受賞者

令和2年度<風戸研究奨励賞> 受賞

※研究者の所属等は受賞時点のものです

授賞課題:イオン液体中における高分子ベシクルの形成過程のその場観察

名古屋大学 大学院 工学研究科 助教
高橋 倫太郎

高橋倫太郎氏の研究は、高分子からなるベシクルの形成メカニズムを解明するために、溶液中での形成過程を透過型電子顕微鏡により直接観察しようとする意欲的なものです。

ベシクルは一般に球殻状に閉じた膜構造を有する小胞です。二つの異なる高分子の末端同士が結合した構造を持つブロック共重合体からなる高分子ベシクルは、脂質からなるベシクル(リポソーム)に比べて、膜が厚く比較的に頑丈です。また化学修飾により様々な機能性を持たせることができるので、ナノ物質を貯蔵・輸送するためのデリバリーシステムとして期待されています。

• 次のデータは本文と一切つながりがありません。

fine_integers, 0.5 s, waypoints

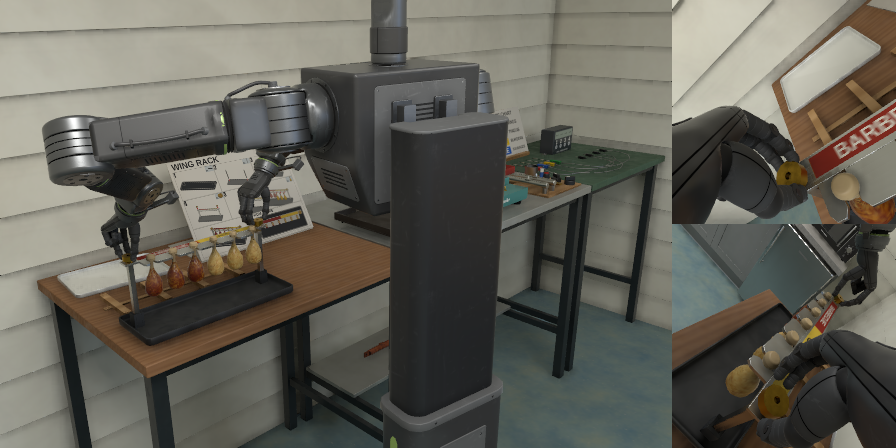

今回の奨励賞に選ばれた研究は、イオン液体の種類、溶液の濃度や温度、さらには高分子の重合度などを系統的に変化させながら、この高分子ベシクルの形成過程を透過型電子顕微鏡により直接観測することによって、ベシクルのサイズ、物質の取り込み効率、さらには形成メカニズムまでを明らかにしようというものです。

高橋氏は、イオン液体を溶媒に用いることにより、これまで透過型電子顕微鏡では観察が困難であった高分子ベシクルの自己集合体形成過程の時間変化を捉えようとしています。高橋氏は、すでに時間分解小角X線散乱(SAXS)を用いて、高分子集合体形成過程のミリ秒スケールの時間変化を捉えることに成功していて、本研究ではこれまでに培った観測技術を透過型電子顕微鏡観察にも応用し、実空間・実時間でベシクル形成過程を明らかにしようとしています。異なる手法にまたがったその場観察の一例としても大いに期待されます。

よって、今後の研究の一層の発展を期待して、ここに風戸研究奨励賞を贈呈します。